2001-06-14 until 2001-09-16
Haus der Kunst
Munich, , DE Germany

Sean Scully, who was born in Ireland in 1945, lives in New York, Barcelona and London. In the last three decades, he has produced a very consistent and characteristically picturesque body of works. In contrast to the retrospectives in the Lenbachhaus in Munich (1989) and the Schirn Kunsthalle in Frankfurt (1995), this exhibition concentrates exclusively on his current work, and consists of around 100 paintings, pastels, watercolors and photographs of the last ten years.

Piet Mondrian, Mark Rothko and Henri Matisse are the most important influences on the painting of Sean Scully. Since the 1970s, the artist has restricted himself to a severely reduced form repertoire of lines, stripes and blocks for his pictures. Scully groups his picture elements in an alternating order and thus constructs monumental yet subtle picture arrangements in which the contrast of figure and ground is largely neutralized.

Horizontally and vertically striped fields cover the pictures like an all-over structure that has no center and seems to continue beyond the bounds of the format. However, by means of a spatially accentuated center panel or a separately inserted color panel (an inset, as Scully calls it), this all-over structure is constantly broken up, creating a suspension-filled relationship between repetition and contrast, balance and imbalance, symmetry and asymmetry.

Scully uses color to fill his basic forms with expression and enrich them emotionally. While he considers himself to be in the mainstream of the minimalist tradition, he attempts with his work to reconquer the expressive capabilities of painting. Artists such as Carl Andre or Donald Judd work with comparable forms, which Scully augments with picturesque and sensual components. His pictures are intended to attain a human force of expression, and for the painter they can often be associated with identifiable emotions. He chooses his colors intuitively – he finds them in an arduous process that can include frequent overpainting.

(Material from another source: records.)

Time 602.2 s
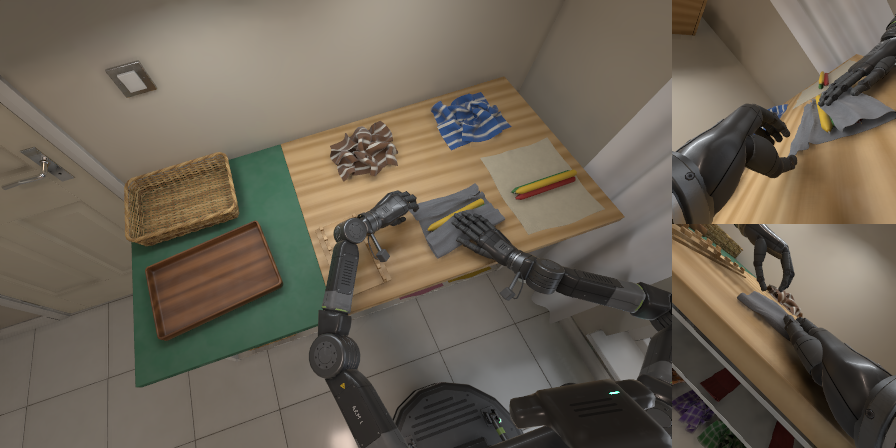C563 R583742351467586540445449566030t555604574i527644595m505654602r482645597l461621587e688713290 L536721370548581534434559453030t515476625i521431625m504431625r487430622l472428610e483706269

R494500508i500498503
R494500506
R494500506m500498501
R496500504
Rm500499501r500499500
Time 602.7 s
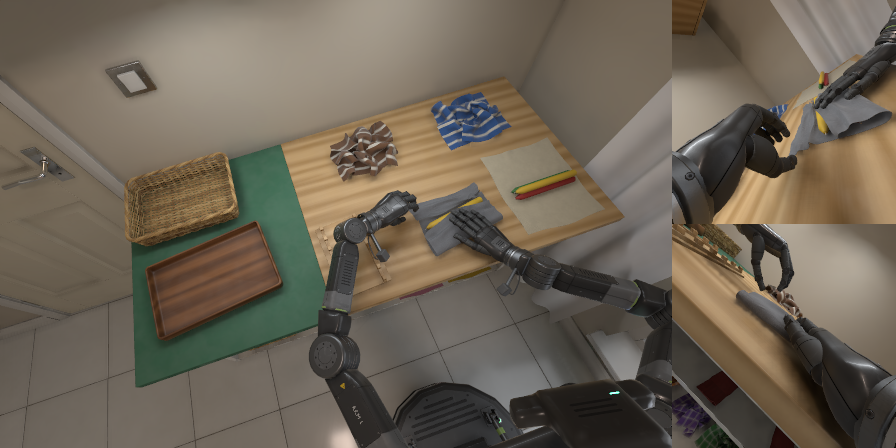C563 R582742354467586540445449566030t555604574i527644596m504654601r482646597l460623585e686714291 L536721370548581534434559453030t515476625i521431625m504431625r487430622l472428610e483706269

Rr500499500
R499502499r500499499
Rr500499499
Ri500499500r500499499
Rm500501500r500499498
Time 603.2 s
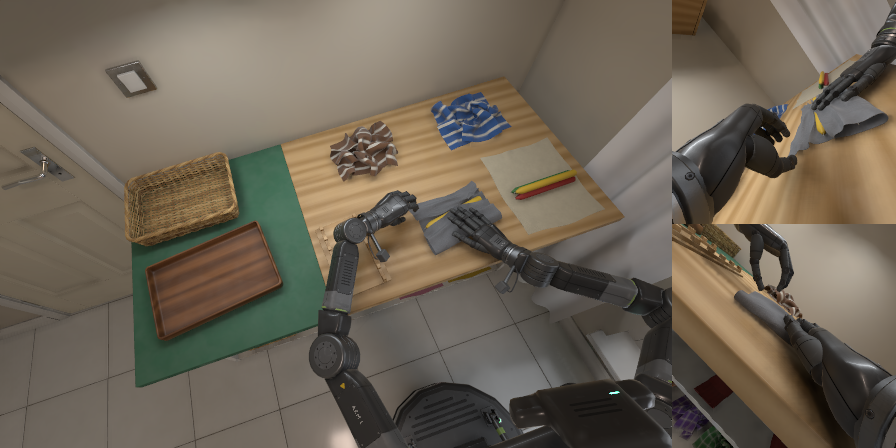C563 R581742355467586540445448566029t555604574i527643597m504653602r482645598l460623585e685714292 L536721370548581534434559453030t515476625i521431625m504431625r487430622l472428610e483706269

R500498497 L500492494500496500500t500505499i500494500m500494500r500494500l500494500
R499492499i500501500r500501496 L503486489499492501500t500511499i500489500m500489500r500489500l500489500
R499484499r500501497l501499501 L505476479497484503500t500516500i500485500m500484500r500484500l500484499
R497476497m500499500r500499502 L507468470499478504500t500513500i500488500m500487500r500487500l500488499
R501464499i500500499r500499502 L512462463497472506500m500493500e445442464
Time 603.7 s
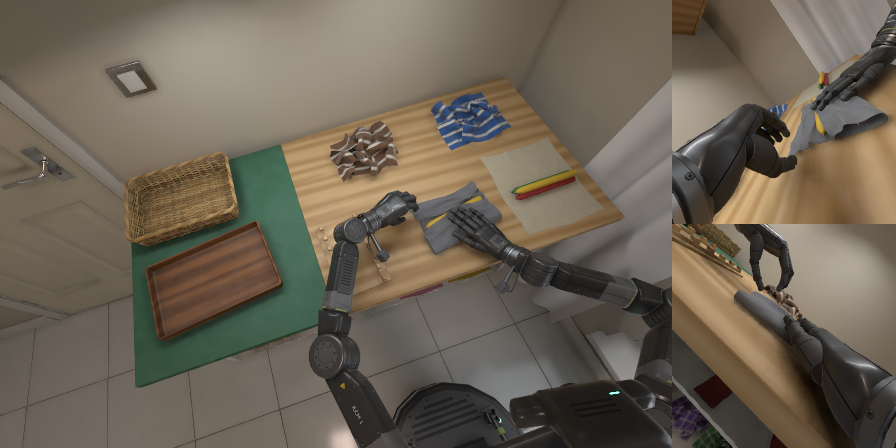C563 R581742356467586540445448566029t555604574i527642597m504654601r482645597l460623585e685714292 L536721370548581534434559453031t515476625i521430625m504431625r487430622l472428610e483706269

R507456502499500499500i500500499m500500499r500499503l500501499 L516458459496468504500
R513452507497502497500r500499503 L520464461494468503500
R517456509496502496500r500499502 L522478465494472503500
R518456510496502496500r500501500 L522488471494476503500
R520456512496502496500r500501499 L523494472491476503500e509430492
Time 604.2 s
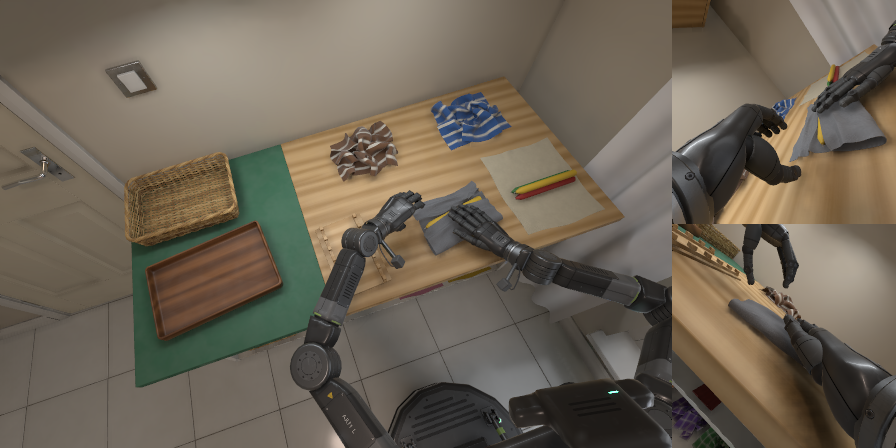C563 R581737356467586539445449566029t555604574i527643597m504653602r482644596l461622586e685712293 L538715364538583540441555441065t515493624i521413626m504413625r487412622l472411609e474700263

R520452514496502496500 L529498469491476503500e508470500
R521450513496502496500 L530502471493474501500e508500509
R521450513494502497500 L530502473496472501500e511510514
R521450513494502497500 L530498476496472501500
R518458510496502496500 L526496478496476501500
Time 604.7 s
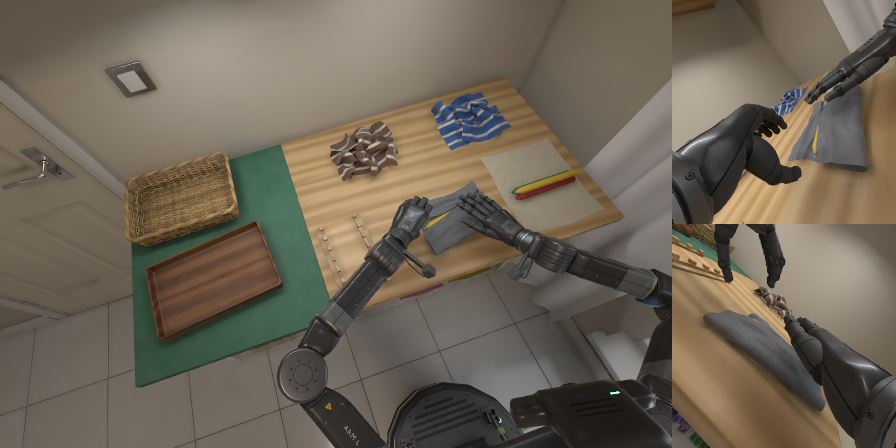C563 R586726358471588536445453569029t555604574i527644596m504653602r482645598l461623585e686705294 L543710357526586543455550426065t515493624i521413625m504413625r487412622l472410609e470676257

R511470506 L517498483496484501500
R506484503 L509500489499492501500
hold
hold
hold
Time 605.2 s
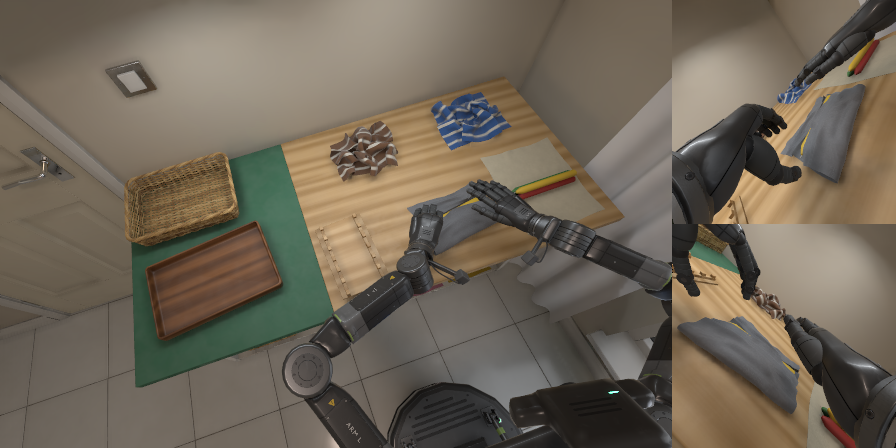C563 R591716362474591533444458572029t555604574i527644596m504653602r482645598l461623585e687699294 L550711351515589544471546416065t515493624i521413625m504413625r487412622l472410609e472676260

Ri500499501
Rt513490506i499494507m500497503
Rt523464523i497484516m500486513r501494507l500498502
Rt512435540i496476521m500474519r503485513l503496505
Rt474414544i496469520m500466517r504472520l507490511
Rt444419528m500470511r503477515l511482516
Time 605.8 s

The central theme of Scully’s pictures is the painting method: the artist builds up a succession of thick layers of paint that accumulate to form intriguing color effects. It is a painting process that can be reconstructed, in particular at the edges of the stripes, where the contrasting colors come together. The paint is applied in wet layers, with vertical up and down movements, even when the canvas has to be rotated by 90 degrees. The brush follows the form, and the underlying layers help to determine the final colors.

Scully fixes the structures of his pictures very quickly, and they are then hardly changed. He often divides a picture into two, and then fills the two halves with contrasting rhythms and colors. The whole is characterized by separation and connection, color and non-color, opaqueness and transparency. An ever-recurring motif is the chessboard, which turns up again and again in modern art. Scully finds this interesting because of its simplicity and its figure-ground relationship, which makes it possible to see each field either as a figure or as the background. The disciplined restriction to a reduced form repertoire allows great freedom for emotions that resonate in the way the paint is applied and in the colors themselves. Scully’s works have no fixed meaning and no unambiguous message. They are open to all sorts of projections. The viewer has to see inside the pictures, as Scully says.

Scully’s painting has a relationship to reality, but is not dominated by it. The painter is certainly not trying to portray anything. At the same time, Scully’s pictures permit associations with landscapes or objects. Many of the large-format pictures, often consisting of several elements, evoke memories of façades, buildings and ornaments, and occasionally of landscapes. There are both similarities and contradictions between Scully’s multiple canvases, and also within the individual works. They maintain their autonomy while still belonging together. They follow a rhythm that, as in music, can be divided into introduction, development and recapitulation. The principle of series and the principle of composition, the subordination of the parts to the whole, maintain a perfect balance.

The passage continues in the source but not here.